Выслушав Матвеевича, я засобирался в дорогу. Нужно было как можно быстрее попасть в Москву. Там меня ждала Ирка. При воспоминании о ней, сжалось сердце и возникало желание броситься бежать. Мысли сбились, перестать думать о любимой стоило большого труда. Не вскочить на ноги и не отправиться бегом в Москву оказалось еще труднее. Однако, прикинув, что с момента землетрясения прошло уже три дня, я немного успокоился. Немедленный старт ни чего в произошедшем не изменит и ни на что не повлияет. Если все плохо, и она не выжила во время катастрофы или сразу после, то моя помощь не понадобится. Если она выжила, то день два не изменят ситуацию. Делать необдуманные шаги, не придя окончательно в себя, не стоило. Допустим, я немедленно сорвусь в путь что тогда?

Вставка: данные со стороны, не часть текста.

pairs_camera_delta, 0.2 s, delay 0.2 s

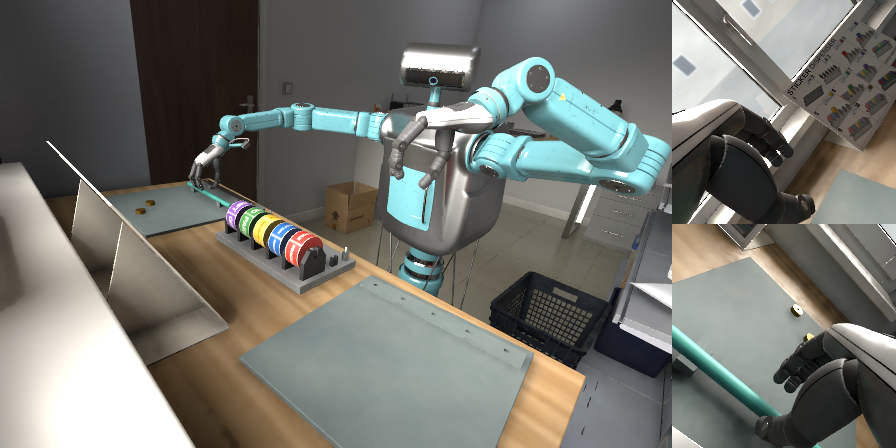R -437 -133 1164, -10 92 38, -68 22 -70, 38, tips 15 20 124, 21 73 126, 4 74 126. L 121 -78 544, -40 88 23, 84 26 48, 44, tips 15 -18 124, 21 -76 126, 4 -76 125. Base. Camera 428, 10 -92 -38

Ослабевший после болезни я просто не доберусь или доберусь, но при этом, ни чем не смогу помочь.
Я вернулся к обсуждению случившегося с Матвеевичем.
Он про себя решил, что началась третья мировая война и эвакуироваться отказался. Вместо этого старики начали готовиться к тому, чтобы уходить в леса партизанить. Эта традиция почиталась в их местах, наверное, с тех пор как тут поселились люди. Однако раненый я камнем висел у них на шее. И от идеи партизанской борьбы пришлось пока отказаться. День за днем оккупанты не появлялись, и было решено дожидаться их появления в родном хоть и пострадавшем, но все-таки доме.
Я достаточно быстро приходил в себя. Уже к вечеру смог добраться самостоятельно до кухни и "от пуза" наесться умопомрачительно вкусных пышек с молоком. Есть мне хотелось постоянно, сколько б ни съел. На следующий день я чувствовал только легкое недомогание и уже помогал Семену Матвеевичу с распределением хозяйства оставшегося в деревне. Было его конечно не много, но и оно требовало ухода. Судя по самочувствию, состояние мое пришло в норму.